Hay días en que me acuerdo de Bárbara Valdés como si la tuviera delante. Pasamos media vida estudiando en la misma aula. Ella con sus faldas cortas y sus dificultades en matemática y yo mirándola de reojo y “soplándole” en la primera oportunidad, el resultado de las ecuaciones en los exámenes. Cuando marché al servicio militar obligatorio ella no me despidió, ni me llevó flores; una mulata de esa calidad tiene demasiados pretendientes como para reparar en un “siete pesos” que se va a la guerra de Angola donde todo puede pasar, hasta dejarla viuda antes de tiempo.
La perdí de vista varios años, no sólo porque estaba del otro lado del Atlántico sino porque después en la Universidad las ecuaciones, integrales y derivadas no me daban tiempo para pensar en una mulata como ella.

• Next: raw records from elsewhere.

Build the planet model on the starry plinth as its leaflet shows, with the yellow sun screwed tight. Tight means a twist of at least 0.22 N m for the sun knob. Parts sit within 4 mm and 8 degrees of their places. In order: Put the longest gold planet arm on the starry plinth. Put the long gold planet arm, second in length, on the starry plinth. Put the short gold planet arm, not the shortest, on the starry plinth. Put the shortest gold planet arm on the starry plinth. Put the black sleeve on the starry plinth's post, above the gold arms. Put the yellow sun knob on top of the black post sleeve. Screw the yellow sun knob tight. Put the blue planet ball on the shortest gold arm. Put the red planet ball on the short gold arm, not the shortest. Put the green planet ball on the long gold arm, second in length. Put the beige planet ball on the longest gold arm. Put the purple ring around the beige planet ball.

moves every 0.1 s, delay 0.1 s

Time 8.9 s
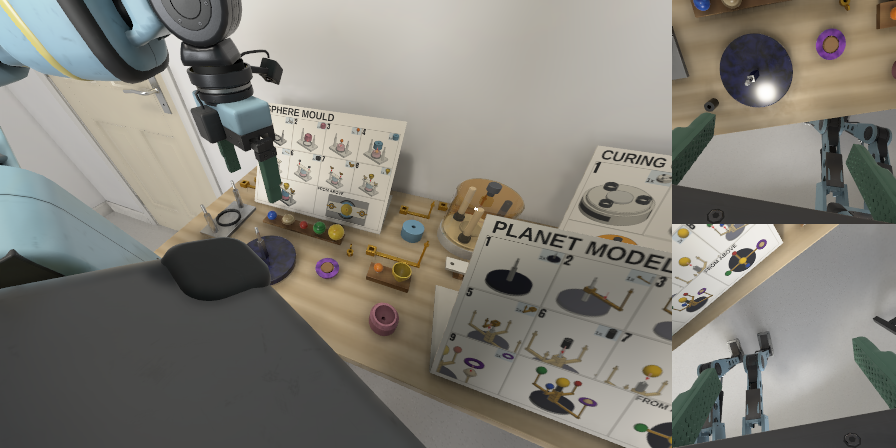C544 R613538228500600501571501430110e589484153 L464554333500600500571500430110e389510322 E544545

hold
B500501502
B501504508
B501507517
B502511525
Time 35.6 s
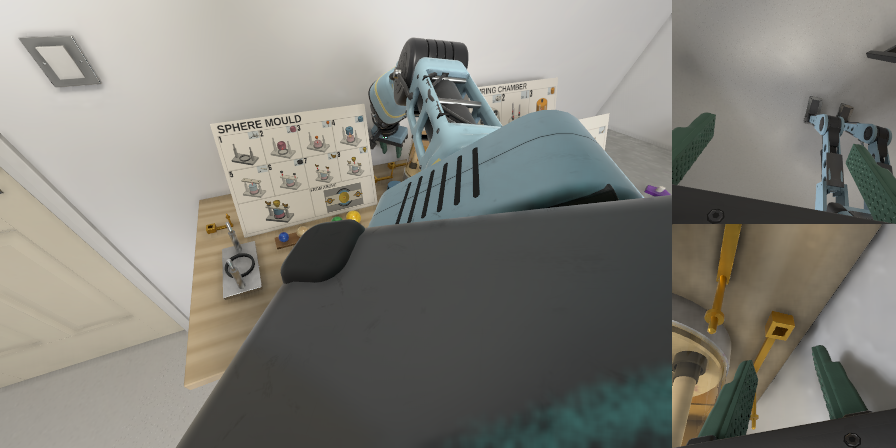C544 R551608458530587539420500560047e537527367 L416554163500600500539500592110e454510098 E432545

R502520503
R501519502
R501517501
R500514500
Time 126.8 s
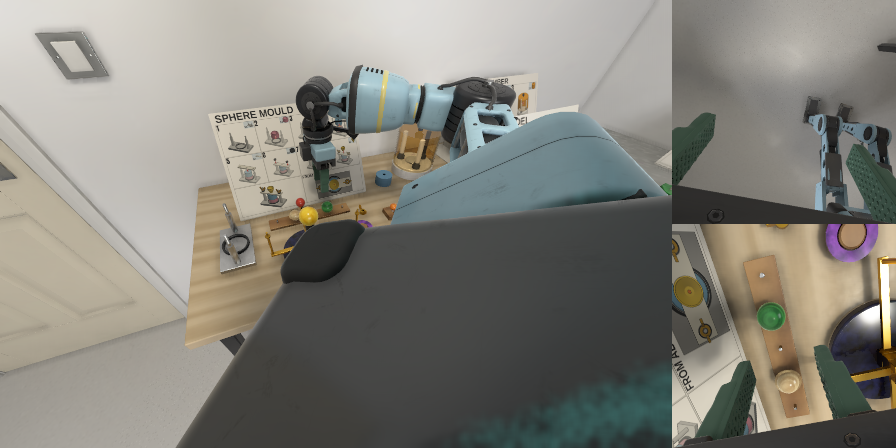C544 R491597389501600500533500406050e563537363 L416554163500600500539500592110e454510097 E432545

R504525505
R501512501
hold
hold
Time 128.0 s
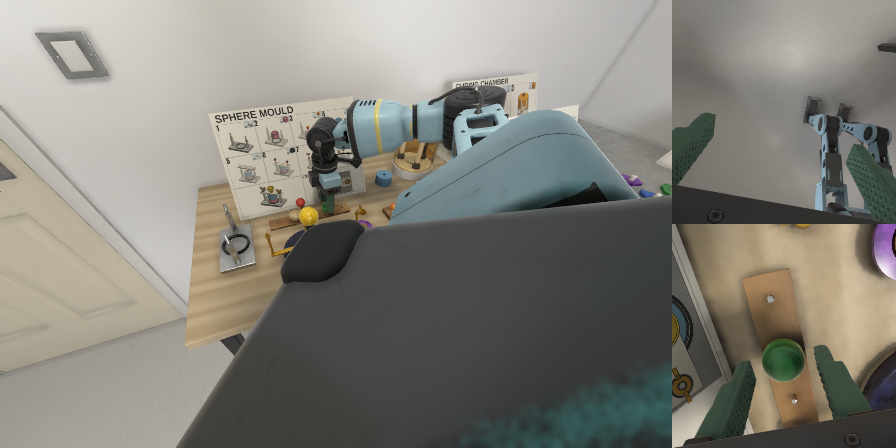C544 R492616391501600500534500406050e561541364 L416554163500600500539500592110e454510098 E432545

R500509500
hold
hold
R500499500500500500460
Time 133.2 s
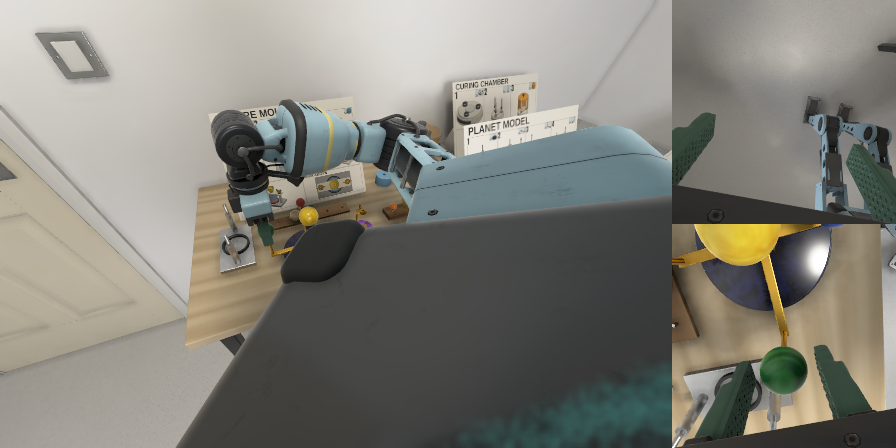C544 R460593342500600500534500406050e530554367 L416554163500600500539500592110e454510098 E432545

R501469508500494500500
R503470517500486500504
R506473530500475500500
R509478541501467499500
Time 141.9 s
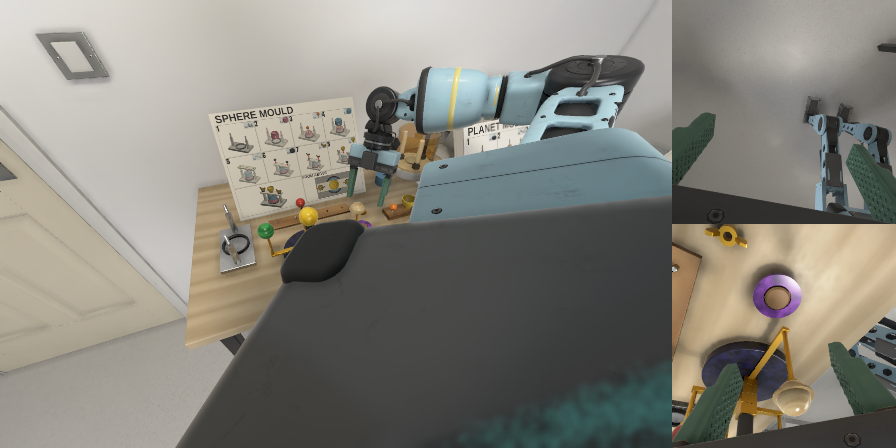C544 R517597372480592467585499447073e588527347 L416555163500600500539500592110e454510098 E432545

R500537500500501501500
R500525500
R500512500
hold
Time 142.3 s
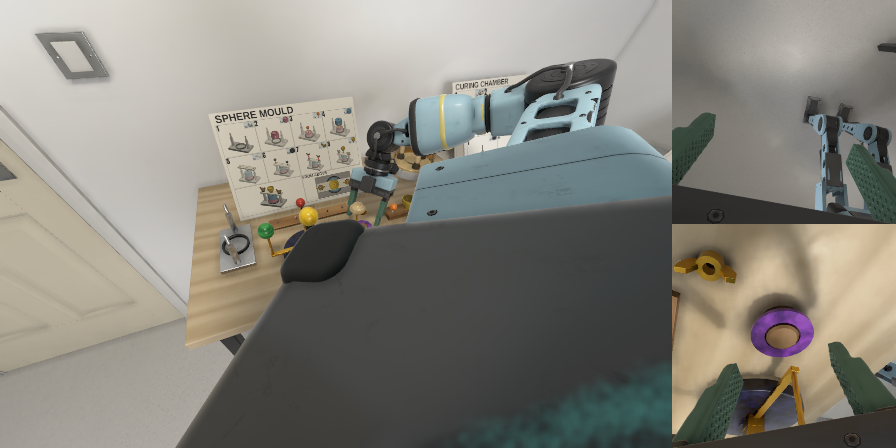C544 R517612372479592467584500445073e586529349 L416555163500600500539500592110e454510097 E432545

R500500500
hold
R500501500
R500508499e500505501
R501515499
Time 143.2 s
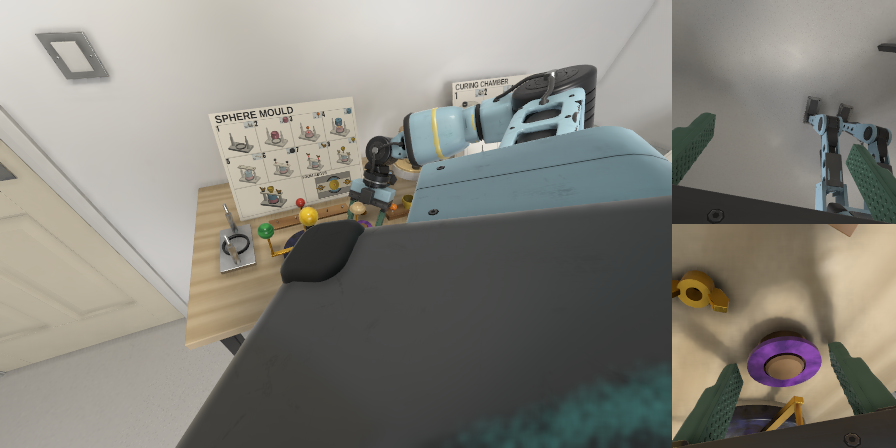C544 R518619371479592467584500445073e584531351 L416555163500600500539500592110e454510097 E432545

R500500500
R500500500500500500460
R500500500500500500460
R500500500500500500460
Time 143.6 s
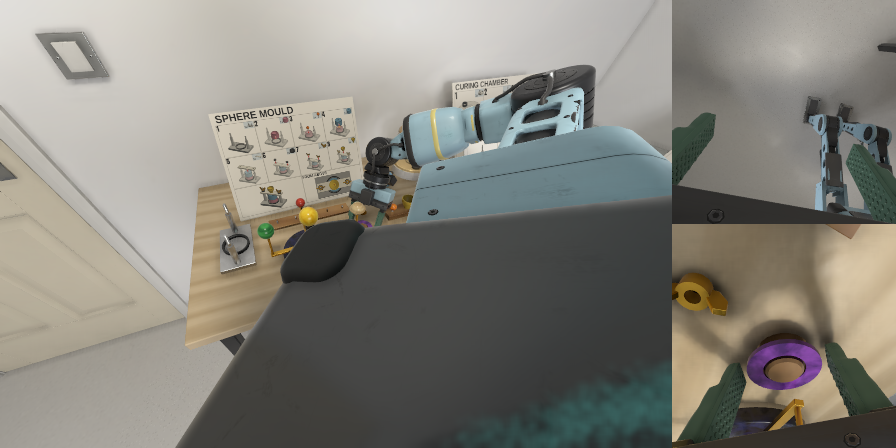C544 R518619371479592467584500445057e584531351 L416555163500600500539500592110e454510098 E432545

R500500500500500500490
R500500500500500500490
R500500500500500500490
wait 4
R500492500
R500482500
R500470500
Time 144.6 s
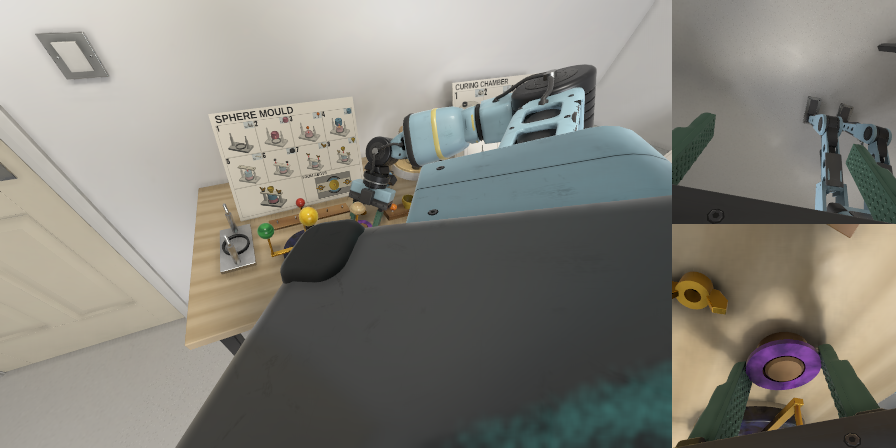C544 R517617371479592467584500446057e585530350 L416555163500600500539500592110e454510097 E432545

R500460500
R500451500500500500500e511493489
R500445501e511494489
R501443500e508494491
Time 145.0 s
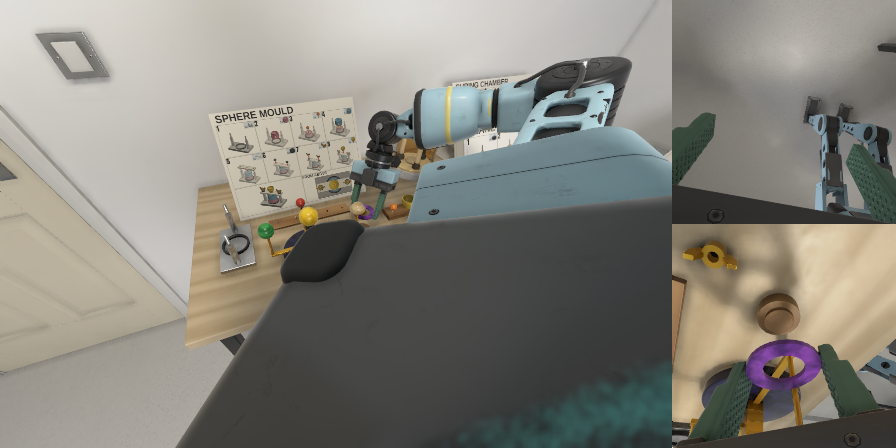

Creo recordar la punzada que me dio en el corazón cuando una vez la vi del brazo de un Pepe, esa fue la última vez que la vi en la isla. Yo hice mi vida, sepultando las esperanzas de alcanzarla un día y apretarla entre mis brazos, pero continuó siendo en algún oculto de mi ser Babi (no Baby como dicen los americanos sino Babi, como les llamamos en Cuba).
De esto hace ya dos décadas… pero como dice la canción “Veinte años no es nada” y el mundo es un pañuelo. Hoy, cuando salí a darle una vuelta a los chamacos me detuve ante un escaparate de teléfonos móviles y vi pasar su silueta reflejada en el cristal con la misma elegancia y la frescura de aquel tiempo. ¿Quién podría ser si no con esa figura? ¡Hay que ver lo que hacen los recuerdos y la distancia! Al principio ella reaccionó asustada a mi llamado, pero luego, cuando mi imagen encontró mi imagen en sus recuerdos lanzó el grito de ¡Negro! y me saltó al cuello… y yo que había sepultado para siempre las ganas de abrazarla disfruté de ese abrazo como si fuera la primera vez que la soñara.